Osteoarthritis (OA) is associated with severe joint pain, inflammation, and chronic cartilage degeneration. Mesenchymal stem cells (MSCs) derived exosomes are emerging as promising therapeutics for OA as they carry proteins and genetic materials that induce regenerative processes like cell migration, proliferation, differentiation and matrix synthesis. Their role in biological and transport crosstalk across multiple joint tissues and cell types, however, remains unclear. Additionally, the negative charge of exosome lipid bilayer hinders their penetration into the negatively charged cartilage. The high negative fixed charge density of cartilage offers a unique opportunity to utilize electrostatic interactions to enhance intra-tissue transport, uptake, and retention of exosomes by making them positively charged. We have designed an amphipathic cartilage penetrating cationic peptide (CP) that can rapidly diffuse through full tissue thickness due to their optimal charge, be up-taken by cells, and bind within for extended periods in both healthy and arthritic cartilage. This project will engineer cartilage targeting MSC-exosomes anchored with CPs and with an anti-catabolic OA biologic, IL-1Ra (IL-1 inhibitor) in optimal concentrations. Currently, extensive genetic engineering approaches are used to produce customized exosomes encapsulating biologics, which may compromise their intrinsic composition making their clinical translation complex. The project will use a simple one-step synthesis of grafting CP and IL-1Ra on exosome lipid bilayer. CP-exosomes can thus use cartilage as a drug depot and target cells thereby enhancing the availability of optimally loaded IL-1Ra to its receptors while preserving their intrinsic therapeutic potential.

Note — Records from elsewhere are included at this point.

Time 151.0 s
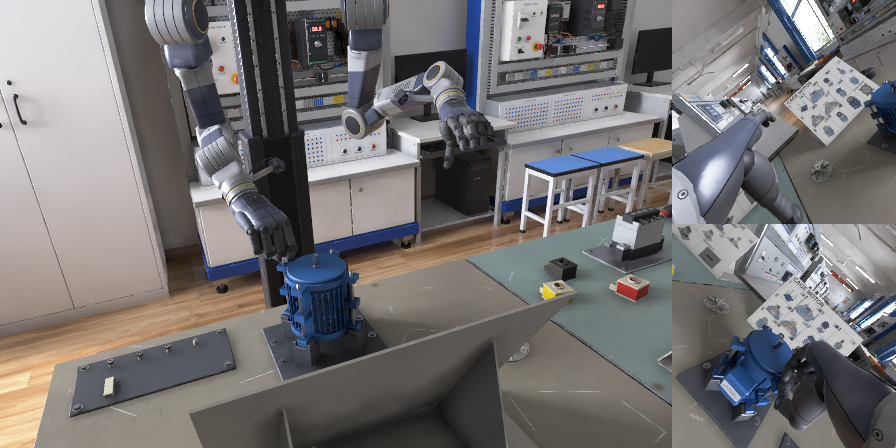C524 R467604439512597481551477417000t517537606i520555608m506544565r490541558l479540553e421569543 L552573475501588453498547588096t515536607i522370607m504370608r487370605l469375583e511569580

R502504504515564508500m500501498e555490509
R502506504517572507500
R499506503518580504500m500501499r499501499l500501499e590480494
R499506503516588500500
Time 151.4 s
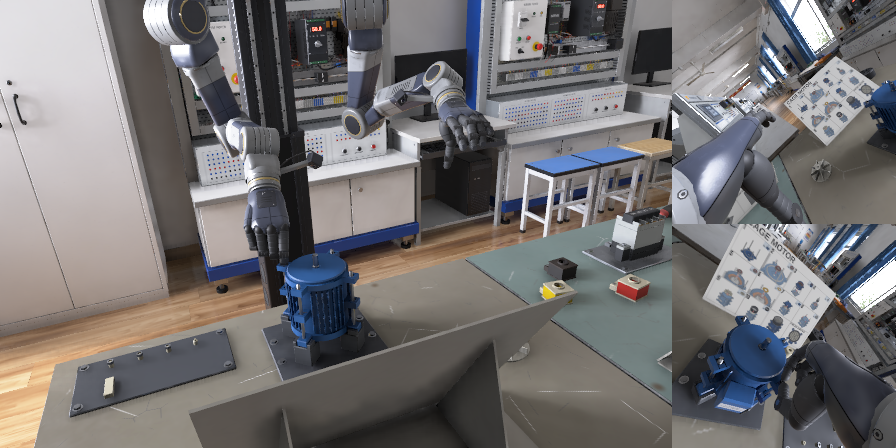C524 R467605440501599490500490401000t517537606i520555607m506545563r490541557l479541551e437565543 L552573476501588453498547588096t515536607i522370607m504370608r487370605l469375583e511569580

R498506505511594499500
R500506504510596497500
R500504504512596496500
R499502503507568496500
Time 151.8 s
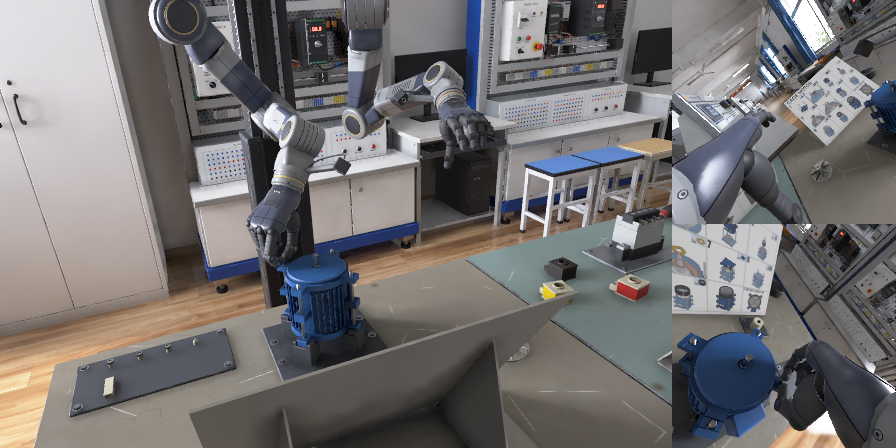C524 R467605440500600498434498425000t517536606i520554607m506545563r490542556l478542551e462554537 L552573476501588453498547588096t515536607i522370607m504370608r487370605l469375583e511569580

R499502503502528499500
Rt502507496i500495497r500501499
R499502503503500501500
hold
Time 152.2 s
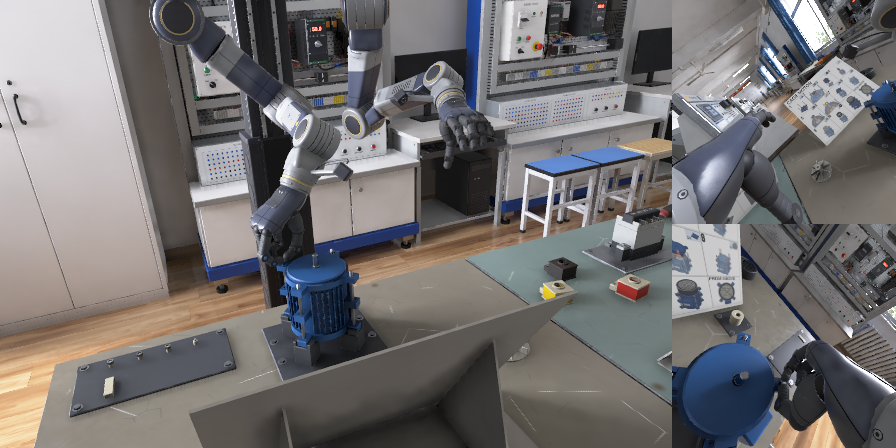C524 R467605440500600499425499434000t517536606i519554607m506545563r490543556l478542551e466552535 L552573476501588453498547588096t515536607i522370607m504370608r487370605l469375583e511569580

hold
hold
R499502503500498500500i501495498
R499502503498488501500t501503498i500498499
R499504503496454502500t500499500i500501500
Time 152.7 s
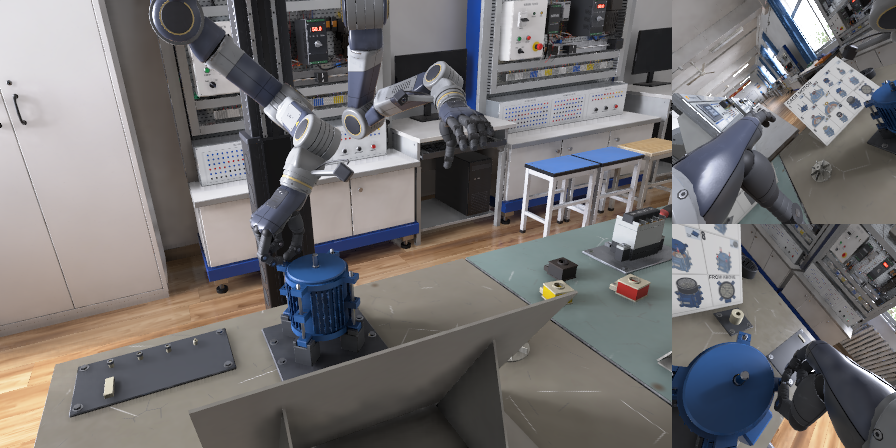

Aim 1 will engineer CP grafted MSC-exosome (CP-Exo) and characterize its intra-cartilage transport properties in healthy and arthritic states. Their transport crosstalk and uptake across multiple cell types using cytokine challenged chondrocyte and synovial cell co-cultures will be studied to understand whether their therapeutic benefits arise from cartilage or synovium targeting or both.
Aim 2 will synthesize recombinant lipid fused IL-1Ra that will be anchored in different densities on exosome bilayer to form a hybrid vehicle, IL-1Ra-CP-Exo. Its bioactivity will be evaluated using cytokine challenged cartilage-synovium explant co-cultures and compared with free IL-1Ra and unmodified exosomes.
Aim 3 will characterize joint kinetics, intra-cartilage uptake and biodistribution of CP-Exo in healthy and injured rat knees, and bio efficacy of IL1-Ra-CP-Exo in suppressing injury induced catabolic signaling will be evaluated using rat models of post traumatic OA. The project paves way for utilizing the intrinsic therapeutic potential of exosomes for cartilage repair as well as for its customizable development as a drug carrier allowing for adjustable intra-cartilage transport properties, easy drug anchoring and controllable loading of a variety of pro-chondrogenic protein drugs and antibodies. The success of this project can enable rapid clinical translation of exosomes as a cell-free, non-immunogenic platform for drug delivery to cartilage and other negatively charged tissues like meniscus, intervertebral discs, eye etc.
Cartilage repair remains a challenge due to its avascular and negatively charged matrix that limits its regenerative ability and hinders drug transport, which already suffer from short joint residence time. Mesenchymal stem cell derived exosomes are emerging as promising cartilage repair therapy due to their intrinsic regenerative potential, but they suffer from lack of cartilage targeting. This project will make them positively charged and anchor an anti- catabolic drug such that they can penetrate the negatively charged cartilage, use it as a drug depot and deliver drugs to their cell targets while exhibiting their natural pro-chondrogenic therapeutic potential.